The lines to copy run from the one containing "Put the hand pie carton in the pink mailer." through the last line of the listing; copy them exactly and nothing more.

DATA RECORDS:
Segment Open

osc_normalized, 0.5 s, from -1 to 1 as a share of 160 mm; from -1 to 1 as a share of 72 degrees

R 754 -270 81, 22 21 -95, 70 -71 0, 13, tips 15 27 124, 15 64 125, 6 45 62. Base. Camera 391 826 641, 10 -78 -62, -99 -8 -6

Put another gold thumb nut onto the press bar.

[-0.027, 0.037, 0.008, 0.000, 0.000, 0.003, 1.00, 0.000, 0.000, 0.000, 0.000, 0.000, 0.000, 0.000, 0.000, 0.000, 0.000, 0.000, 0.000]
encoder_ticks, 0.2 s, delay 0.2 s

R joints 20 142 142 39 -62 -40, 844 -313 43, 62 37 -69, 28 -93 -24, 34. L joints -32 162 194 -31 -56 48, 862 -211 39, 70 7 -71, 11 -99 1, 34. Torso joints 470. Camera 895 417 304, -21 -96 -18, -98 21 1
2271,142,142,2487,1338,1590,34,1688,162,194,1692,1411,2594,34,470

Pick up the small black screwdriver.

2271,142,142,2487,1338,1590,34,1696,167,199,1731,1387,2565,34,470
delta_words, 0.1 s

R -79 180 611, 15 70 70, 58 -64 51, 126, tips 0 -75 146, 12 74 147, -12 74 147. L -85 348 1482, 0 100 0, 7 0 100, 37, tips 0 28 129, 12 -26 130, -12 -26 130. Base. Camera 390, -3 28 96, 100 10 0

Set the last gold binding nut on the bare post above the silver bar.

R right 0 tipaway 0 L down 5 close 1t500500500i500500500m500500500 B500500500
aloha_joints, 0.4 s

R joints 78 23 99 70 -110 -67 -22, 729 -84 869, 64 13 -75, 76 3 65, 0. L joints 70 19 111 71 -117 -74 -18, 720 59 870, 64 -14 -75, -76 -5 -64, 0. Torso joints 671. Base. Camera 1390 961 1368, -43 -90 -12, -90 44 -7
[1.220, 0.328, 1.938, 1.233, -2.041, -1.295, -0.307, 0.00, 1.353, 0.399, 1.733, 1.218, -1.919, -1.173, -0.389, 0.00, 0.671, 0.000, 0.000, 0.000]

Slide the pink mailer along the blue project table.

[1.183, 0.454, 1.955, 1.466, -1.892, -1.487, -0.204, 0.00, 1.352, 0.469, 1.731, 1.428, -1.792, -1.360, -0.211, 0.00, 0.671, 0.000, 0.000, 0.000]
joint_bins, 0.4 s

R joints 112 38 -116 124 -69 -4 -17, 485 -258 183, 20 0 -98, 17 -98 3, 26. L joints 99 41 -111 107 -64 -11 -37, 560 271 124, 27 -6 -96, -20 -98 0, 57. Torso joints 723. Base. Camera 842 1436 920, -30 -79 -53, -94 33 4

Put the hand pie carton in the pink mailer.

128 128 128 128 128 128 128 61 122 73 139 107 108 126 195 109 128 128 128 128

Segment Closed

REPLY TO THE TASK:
Put the hand pie carton in the pink mailer.

128 128 128 128 128 128 128 61 122 73 139 107 108 126 195 109 128 128 128 128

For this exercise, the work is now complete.